Key consequences when f is differentiable at a:

  (1) every partial exists, and the matrix of L has entries D_j f_i(a);
  (2) every directional derivative equals  D_v f(a) = L(v);
  (3) f is continuous at a.

Contrast with anl-mul-1: partials existing does NOT give (3),
but a single linear approximation valid in EVERY direction does.

o(|h|) 定义强制在所有方向上同时逼近。

梯度与雅可比矩阵

当目标空间是 R（即 m = 1）时，线性映射 L(h) 就是一个点积 g . h，向量 g 即梯度 grad f(a) = (D_1 f(a), ..., D_n f(a))。于是 D_v f(a) = grad f(a) . v，这使梯度成为最速上升方向。当目标是 R^m 时，把这 m 个梯度按行排列就得到雅可比矩阵 J，即全导数的矩阵。

Verify f(x, y) = x^2 + y^2 is differentiable at a = (1, 2).

Partials: D_1 f = 2x = 2,  D_2 f = 2y = 4, so guess L(h) = (2, 4) . h.

Let h = (h1, h2).
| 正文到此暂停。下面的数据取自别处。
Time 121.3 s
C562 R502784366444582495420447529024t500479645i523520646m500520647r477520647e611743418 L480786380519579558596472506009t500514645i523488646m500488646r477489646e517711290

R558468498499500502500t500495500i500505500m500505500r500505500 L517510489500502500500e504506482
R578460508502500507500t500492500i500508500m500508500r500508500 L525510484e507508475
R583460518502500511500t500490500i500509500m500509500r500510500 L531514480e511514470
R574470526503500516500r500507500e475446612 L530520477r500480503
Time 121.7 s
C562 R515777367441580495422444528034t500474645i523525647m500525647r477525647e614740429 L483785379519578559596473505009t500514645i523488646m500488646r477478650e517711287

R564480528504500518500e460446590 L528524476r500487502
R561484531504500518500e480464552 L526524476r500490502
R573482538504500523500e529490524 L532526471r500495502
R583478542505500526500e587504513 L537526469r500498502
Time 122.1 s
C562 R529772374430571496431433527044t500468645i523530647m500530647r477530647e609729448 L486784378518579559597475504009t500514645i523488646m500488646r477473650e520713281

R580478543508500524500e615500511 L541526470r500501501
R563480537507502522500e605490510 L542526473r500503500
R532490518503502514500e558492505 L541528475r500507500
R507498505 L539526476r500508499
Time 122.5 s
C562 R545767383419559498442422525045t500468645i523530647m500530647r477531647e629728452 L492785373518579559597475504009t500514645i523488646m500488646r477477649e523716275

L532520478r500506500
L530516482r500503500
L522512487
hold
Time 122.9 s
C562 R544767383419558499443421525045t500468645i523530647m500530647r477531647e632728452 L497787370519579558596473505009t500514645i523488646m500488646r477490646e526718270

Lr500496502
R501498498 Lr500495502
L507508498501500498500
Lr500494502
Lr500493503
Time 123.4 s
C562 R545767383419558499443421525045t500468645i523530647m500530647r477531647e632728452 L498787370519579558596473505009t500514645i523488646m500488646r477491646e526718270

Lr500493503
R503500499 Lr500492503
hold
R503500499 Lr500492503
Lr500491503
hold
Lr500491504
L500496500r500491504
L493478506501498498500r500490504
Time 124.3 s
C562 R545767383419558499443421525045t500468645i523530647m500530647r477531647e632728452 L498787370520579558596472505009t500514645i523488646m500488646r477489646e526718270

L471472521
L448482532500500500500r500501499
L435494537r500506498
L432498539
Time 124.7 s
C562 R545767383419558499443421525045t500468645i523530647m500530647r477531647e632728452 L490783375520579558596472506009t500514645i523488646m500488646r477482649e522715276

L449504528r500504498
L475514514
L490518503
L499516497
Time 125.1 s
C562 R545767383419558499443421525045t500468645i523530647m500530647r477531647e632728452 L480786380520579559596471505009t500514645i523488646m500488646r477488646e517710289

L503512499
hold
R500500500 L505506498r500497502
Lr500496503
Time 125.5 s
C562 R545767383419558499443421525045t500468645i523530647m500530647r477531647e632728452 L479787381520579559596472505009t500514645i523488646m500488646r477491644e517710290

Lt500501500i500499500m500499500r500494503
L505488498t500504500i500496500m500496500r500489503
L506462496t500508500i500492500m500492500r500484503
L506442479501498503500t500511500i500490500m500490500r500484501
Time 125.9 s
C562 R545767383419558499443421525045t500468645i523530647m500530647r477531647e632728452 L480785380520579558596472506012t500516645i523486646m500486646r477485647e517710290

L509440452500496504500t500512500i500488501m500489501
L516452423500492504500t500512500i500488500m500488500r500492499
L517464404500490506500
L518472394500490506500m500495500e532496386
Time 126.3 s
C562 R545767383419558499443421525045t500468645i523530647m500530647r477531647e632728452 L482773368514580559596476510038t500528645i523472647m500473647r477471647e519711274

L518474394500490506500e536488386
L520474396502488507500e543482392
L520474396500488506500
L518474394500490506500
Compute the remainder R(h):

  f(a+h) = (1+h1)^2 + (2+h2)^2
         = 1 + 2h1 + h1^2 + 4 + 4h2 + h2^2
         = f(a) + (2 h1 + 4 h2) + (h1^2 + h2^2)
         = f(a) + L(h) + |h|^2.

So  |R(h)| / |h| = |h|^2 / |h| = |h| -> 0  as h -> 0.   QED.

Gradient: grad f(1,2) = (2, 4). Steepest ascent points that way.

直接验证极限为零的条件；余项为 |h|^2。

一个干净的充分条件

注意逆命题：可微并不要求偏导数连续，而偏导数存在也不给出可微。强弱链条是：C^1 ⟹ 可微 ⟹ 偏导数存在且 f 连续。每个箭头都不可逆。